Ampligen is a drug that may, if sanctioned by the FDA, end up being the first drug approved for the treatment of chronic fatigue syndrome. Ampligen was created in 1970 by Hemispherx Biopharma and since then has had a long a difficult struggle to receive approval and prove that it is a legitimate treatment for CFS. There have been subjects of clinical trials that believe Ampligen cured or made them significantly better. (Mary Schweitzer) But, there have also been detractors of Ampligen (Manuel Asensio),that have even been brought to court over alleged demafatory statements made about Ampligen’s lack of effectiveness.
When ampligen was first created in 1970 it was found to slow down the growth of tumors and increase the release of interferons. It may have been intended at the time for the treatment of cancers and later HIV. But, clinical trials for Ampligen’s treatment of CFS were started in 1988. The drug was made available in Canada and Belgium under emergency drug release programs for Chronic Fatigue Syndrome and HIV in 1996.

How the drug works is not fully inderstood. Scientists believe that its effects lie in how it affects to enzymes 2-5 Synthetase/RNaseL pathway. There are doctors like Paul Cheney that believe that the RNase L activity is triggered by a viral infection, and increased RNase L activity could be a possible trigger for onset of CFS. The upregulation of these pathways may lead to decreased ability for the body to destroy viruses and viral RNA.

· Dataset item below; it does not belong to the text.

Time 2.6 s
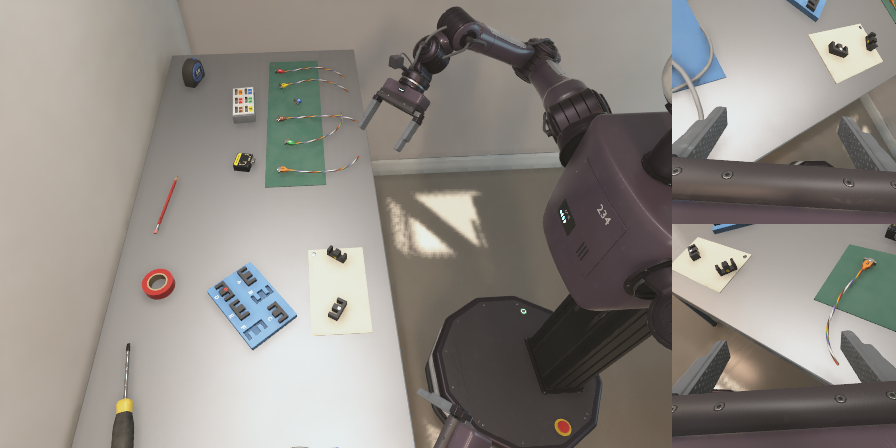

In April of 2007, Hemispherx came out with a statement saying that they believed they now understood the mechanism of action. They believe it to be through receptors in the body called TLR - 3’s. These naturally occuring receptors in the body, are used to detect pathogens and may increase the body’s response to infectious agents. Ampligen may work and these receptors to increase a patients stifled immune response.
The last phase of the clinical trials for ampligen were completed in 2004. After 3 long years of missed deadlines, the NDA or “New Drug Application” was filed on October 11 2007. Many Chronic Fatigue Syndrome patients are hopeful, but still unsure if the drug will be approved or if it will be effective.

Here are the steps the FDA will take after Ampligen’s NDA has been submitted:

1. The Drug Manufacturer Submits of a New Drug Application, this is the first step that asks the FDA to consider approval.
2. The FDA will take up to 60 days to whether to file and send the application to be revewed.
3. If they decide to file the NDA, a group from the FDA is formed to review the drugs effectiveness and possible safety concerns.
4. The group reviews the drugs informational labeling and decides if it is adequate.
5. The FDA review group tours and inspects where the new drug is manufactured and bottled.
6. The group submits the review as approvable or not approvable.

There is still a little before Chronic Fatigue Syndrome Patients will their chance to decide whether Ampligen will be a beneficial. But if i read everything correctly, it seems like it may be within a year(hopefully). But, even if the drug does only give modest improvements, that fact that an FDA approved drug can treat CFS patients, legitamizes the disease itself.